Employers and employees out of sync on mental health issues

by John Hilton03 Nov 2016
There are significant differences in the priorities of Australian employees and employers when it comes to workplace health and wellness, according to a workplace study by leading life insurer MetLife.
 
The study found employers don’t place as much importance on health issues such as depression (6% employer v 32% employee ranking) and stress and anxiety (11% employer v 29% employee ranking) – even though these are all key concerns for employees.

The Employee Benefit Trends Study (EBTS) involved 300 Australian company managers and over 500 Australian full-time employees towards key employee benefit trends and issues.

Australian employers were asked what the greatest health fears for their staff were and they responded by ranking medical problems (88%) over their emotional health (69%) and lifestyle issues (62%).
 
This contrasted with the fact that 84% of Australian workers worry more about their emotional wellbeing, compared with 70% who are concerned with medical issues.
 
MetLife Australia CEO, Deanne Stewart said it was crucial for employers to align their benefits with employee interest and identify ways to create a more inclusive, human-centred work environment.

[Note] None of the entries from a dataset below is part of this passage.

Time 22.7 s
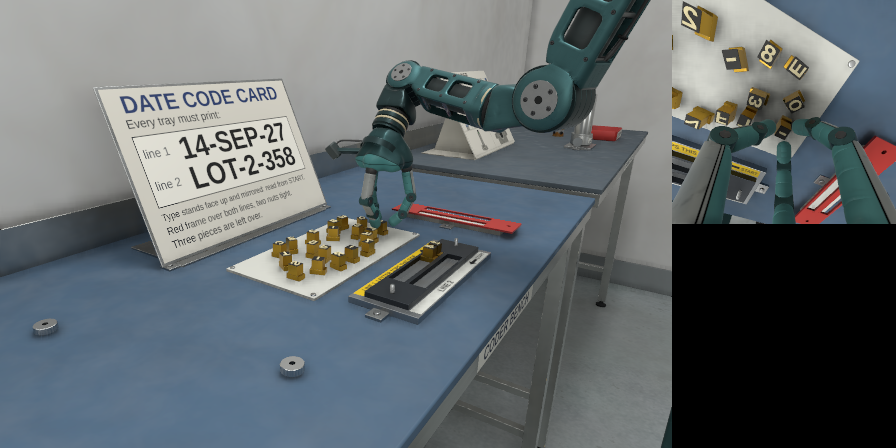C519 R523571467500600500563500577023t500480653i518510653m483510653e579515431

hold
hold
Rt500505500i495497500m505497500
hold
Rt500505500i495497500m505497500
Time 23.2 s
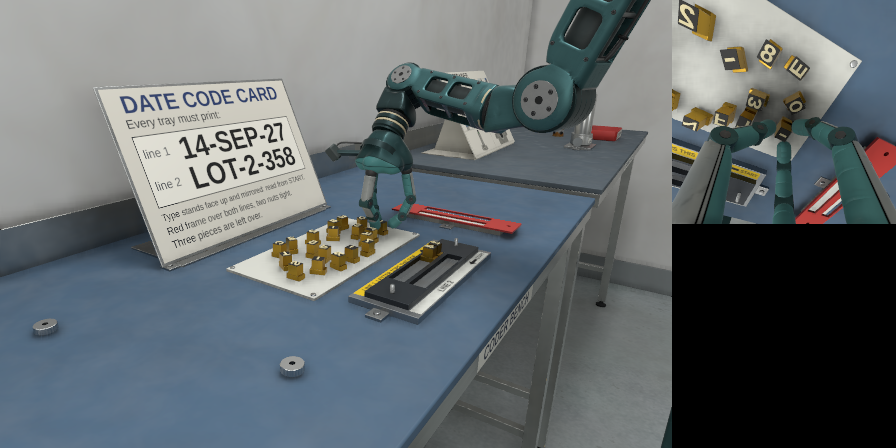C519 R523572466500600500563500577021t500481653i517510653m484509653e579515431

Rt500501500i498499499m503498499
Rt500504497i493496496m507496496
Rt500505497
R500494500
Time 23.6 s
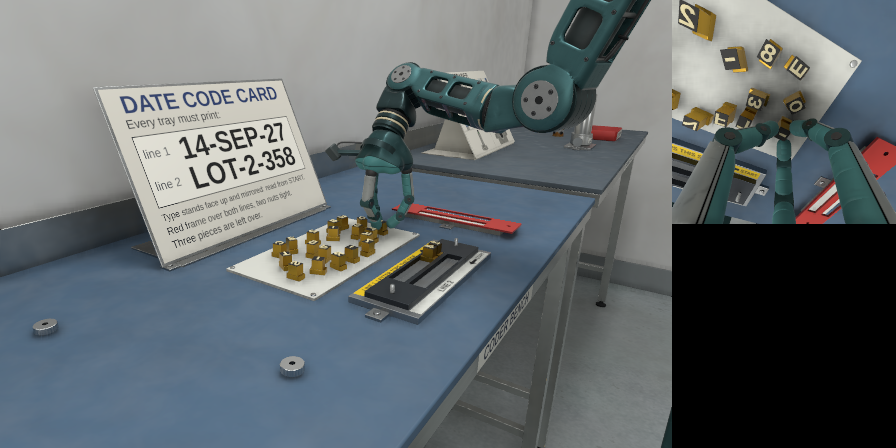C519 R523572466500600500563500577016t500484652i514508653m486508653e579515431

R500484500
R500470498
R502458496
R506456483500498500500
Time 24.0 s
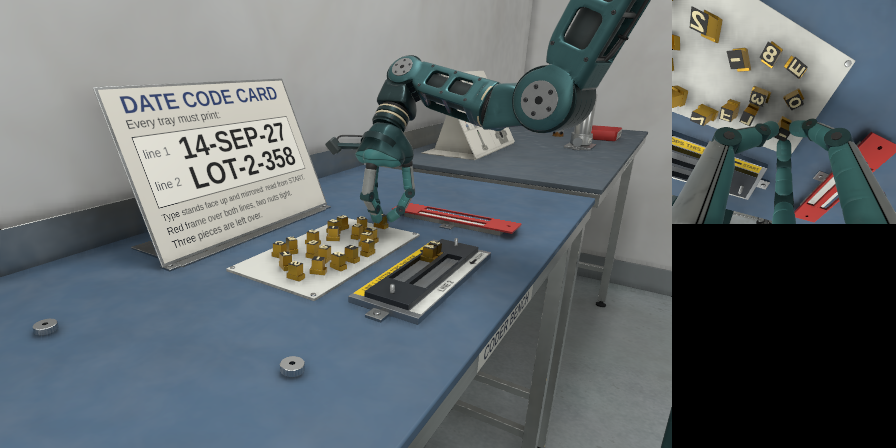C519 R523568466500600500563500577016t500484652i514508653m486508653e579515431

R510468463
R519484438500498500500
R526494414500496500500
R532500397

“As working hours grow longer, and associated stress and anxiety is on the rise, employers need to acknowledge employees’ mental health concerns and address these head on,” said Stewart.
 
“While it’s encouraging to see more employers offering health and wellness programs, our research shows that these are often misaligned to staff needs.”

The results also found employers recognise the benefits of offering wellness programs to staff, include increased staff retention, employee engagement and improved productivity.
 
However, the most widely offered health and wellness programs, such as flu shots (42%) and employee assistance programs (42%), did not have a high correlation with what employees are interested in (21% and 23%, respectively).

Offering solutions to improve mental health and overall wellbeing could be a major opportunity for Australian employers, according to the research.
 
Second only to salary, a reduction in work stress is an important motivator (31%) for Australians looking for a new job.

Stewart added that in a fiercely competitive employment market, companies need to stand out and do all they can to attract and retain top talent.
 
“This might mean considering benefit solutions that focus on improving staff resilience, relieving work stress and providing mental health programs that offer support in the workplace,” Stewart.
 
“These types of initiatives can help to build a more positive workplace which can in turn boost staff satisfaction and overall productivity.”